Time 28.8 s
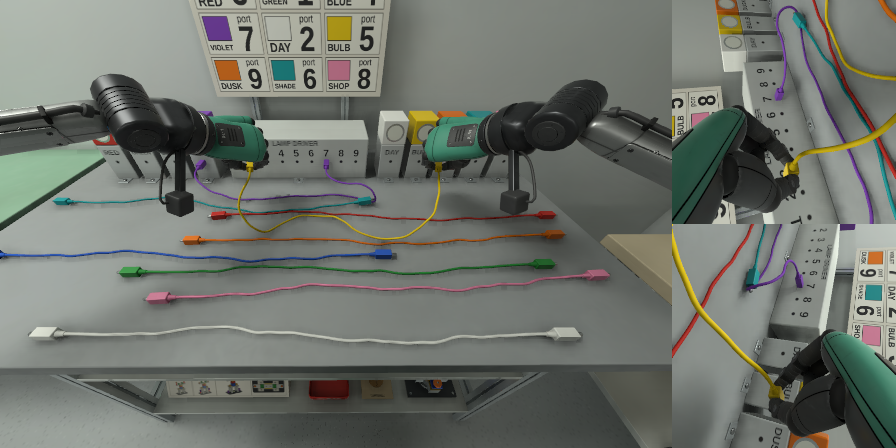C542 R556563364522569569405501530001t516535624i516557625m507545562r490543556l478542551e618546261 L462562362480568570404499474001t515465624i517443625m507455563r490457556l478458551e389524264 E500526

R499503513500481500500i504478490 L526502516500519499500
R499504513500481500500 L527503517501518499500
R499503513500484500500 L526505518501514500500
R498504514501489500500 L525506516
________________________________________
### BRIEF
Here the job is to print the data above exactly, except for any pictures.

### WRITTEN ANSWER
Time 28.8 s
C542 R556563364522569569405501530001t516535624i516557625m507545562r490543556l478542551e618546261 L462562362480568570404499474001t515465624i517443625m507455563r490457556l478458551e389524264 E500526

R499503513500481500500i504478490 L526502516500519499500
R499504513500481500500 L527503517501518499500
R499503513500484500500 L526505518501514500500
R498504514501489500500 L525506516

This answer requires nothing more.